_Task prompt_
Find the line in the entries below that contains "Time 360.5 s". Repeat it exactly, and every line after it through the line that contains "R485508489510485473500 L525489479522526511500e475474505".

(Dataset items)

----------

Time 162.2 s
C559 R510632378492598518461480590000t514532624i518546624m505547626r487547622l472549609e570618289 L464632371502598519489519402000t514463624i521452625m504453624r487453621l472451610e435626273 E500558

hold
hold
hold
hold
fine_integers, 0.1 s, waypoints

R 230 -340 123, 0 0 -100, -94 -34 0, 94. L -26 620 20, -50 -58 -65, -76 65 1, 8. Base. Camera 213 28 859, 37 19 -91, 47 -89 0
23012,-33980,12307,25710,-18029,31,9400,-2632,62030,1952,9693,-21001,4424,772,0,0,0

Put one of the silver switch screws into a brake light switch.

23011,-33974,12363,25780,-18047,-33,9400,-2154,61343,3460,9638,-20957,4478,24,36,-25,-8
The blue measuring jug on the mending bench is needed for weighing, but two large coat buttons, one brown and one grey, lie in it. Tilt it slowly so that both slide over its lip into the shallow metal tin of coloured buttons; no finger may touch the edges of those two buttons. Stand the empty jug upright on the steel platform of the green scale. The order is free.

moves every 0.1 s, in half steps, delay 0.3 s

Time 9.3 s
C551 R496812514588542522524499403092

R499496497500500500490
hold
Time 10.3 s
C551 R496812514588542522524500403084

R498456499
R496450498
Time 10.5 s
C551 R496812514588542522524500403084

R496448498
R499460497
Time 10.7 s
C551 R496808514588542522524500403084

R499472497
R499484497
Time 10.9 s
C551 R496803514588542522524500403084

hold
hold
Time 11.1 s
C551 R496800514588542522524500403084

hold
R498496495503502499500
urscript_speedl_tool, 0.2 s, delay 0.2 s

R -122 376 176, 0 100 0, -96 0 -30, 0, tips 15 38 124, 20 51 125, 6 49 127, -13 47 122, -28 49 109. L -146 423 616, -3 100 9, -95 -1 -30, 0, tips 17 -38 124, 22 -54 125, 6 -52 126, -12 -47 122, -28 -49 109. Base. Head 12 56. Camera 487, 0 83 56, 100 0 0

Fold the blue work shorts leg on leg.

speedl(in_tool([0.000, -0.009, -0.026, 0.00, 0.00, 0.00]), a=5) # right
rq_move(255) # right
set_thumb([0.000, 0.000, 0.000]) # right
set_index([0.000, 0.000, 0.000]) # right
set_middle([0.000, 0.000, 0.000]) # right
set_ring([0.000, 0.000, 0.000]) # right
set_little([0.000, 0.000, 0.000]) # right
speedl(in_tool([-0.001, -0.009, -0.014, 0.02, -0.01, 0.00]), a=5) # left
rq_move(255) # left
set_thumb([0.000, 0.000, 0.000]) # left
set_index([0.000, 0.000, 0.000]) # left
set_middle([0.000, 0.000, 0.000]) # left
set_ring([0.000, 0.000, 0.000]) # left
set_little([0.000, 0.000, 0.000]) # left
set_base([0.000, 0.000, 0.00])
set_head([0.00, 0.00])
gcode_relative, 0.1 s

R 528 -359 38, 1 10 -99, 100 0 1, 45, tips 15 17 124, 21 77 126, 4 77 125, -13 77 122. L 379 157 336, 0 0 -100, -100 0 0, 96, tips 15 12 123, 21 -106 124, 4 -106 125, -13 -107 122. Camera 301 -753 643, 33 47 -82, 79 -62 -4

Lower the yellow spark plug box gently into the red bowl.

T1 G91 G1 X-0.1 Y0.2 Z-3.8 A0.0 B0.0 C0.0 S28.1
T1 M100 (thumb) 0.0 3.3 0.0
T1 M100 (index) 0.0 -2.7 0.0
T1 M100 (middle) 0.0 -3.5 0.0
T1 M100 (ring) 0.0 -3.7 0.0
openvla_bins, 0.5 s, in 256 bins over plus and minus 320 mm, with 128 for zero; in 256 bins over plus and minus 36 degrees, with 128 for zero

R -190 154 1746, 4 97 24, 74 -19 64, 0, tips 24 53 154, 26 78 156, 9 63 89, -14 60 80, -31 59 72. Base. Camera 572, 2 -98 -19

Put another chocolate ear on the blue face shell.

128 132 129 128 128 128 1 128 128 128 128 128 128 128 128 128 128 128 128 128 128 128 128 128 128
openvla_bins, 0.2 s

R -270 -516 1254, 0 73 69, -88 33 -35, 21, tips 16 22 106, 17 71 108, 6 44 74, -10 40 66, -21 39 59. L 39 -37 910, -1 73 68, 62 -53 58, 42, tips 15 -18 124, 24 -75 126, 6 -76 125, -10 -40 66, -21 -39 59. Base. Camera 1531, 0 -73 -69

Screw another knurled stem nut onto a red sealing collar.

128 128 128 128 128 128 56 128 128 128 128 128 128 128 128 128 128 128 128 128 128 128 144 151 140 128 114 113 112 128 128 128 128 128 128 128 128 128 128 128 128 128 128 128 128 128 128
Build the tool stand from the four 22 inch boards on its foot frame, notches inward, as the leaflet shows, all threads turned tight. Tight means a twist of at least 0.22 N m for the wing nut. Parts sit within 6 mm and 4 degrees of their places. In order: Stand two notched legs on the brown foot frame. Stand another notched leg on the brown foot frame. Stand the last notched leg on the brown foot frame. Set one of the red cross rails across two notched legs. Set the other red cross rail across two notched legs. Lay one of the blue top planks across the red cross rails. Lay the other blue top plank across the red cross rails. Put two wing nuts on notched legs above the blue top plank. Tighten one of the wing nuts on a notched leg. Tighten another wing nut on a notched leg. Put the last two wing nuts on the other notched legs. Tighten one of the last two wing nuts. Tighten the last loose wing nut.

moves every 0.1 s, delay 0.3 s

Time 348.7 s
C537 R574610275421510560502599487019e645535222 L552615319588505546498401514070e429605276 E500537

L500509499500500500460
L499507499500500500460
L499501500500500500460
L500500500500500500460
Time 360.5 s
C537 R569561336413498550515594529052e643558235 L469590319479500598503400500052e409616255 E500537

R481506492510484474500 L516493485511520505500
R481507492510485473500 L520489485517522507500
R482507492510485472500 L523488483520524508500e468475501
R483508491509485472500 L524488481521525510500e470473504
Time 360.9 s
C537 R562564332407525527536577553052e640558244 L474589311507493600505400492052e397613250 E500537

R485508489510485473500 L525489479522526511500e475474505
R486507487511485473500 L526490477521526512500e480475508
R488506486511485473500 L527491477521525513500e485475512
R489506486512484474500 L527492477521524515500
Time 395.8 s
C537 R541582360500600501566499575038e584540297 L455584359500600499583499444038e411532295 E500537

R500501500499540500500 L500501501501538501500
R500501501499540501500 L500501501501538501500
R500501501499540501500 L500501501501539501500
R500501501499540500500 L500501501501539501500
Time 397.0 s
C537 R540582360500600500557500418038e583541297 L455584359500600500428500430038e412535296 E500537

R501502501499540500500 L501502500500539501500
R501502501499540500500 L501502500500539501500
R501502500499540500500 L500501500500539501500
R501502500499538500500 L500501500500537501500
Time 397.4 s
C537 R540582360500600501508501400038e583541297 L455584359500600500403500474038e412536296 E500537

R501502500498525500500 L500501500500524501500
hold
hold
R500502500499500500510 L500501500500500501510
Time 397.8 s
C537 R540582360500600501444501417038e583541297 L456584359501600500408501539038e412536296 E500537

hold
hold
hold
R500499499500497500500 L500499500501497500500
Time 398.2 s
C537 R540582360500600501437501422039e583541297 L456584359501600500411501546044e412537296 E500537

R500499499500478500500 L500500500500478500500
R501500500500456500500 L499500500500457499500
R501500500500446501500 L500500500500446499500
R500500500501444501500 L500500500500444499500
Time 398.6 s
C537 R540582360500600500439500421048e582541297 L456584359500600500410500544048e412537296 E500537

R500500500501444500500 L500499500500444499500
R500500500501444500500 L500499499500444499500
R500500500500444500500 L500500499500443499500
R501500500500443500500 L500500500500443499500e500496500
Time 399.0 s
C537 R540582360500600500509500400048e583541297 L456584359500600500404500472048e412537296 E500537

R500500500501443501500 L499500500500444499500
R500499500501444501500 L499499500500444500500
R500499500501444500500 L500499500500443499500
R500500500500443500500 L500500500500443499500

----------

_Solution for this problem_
Time 360.5 s
C537 R569561336413498550515594529052e643558235 L469590319479500598503400500052e409616255 E500537

R481506492510484474500 L516493485511520505500
R481507492510485473500 L520489485517522507500
R482507492510485472500 L523488483520524508500e468475501
R483508491509485472500 L524488481521525510500e470473504
Time 360.9 s
C537 R562564332407525527536577553052e640558244 L474589311507493600505400492052e397613250 E500537

R485508489510485473500 L525489479522526511500e475474505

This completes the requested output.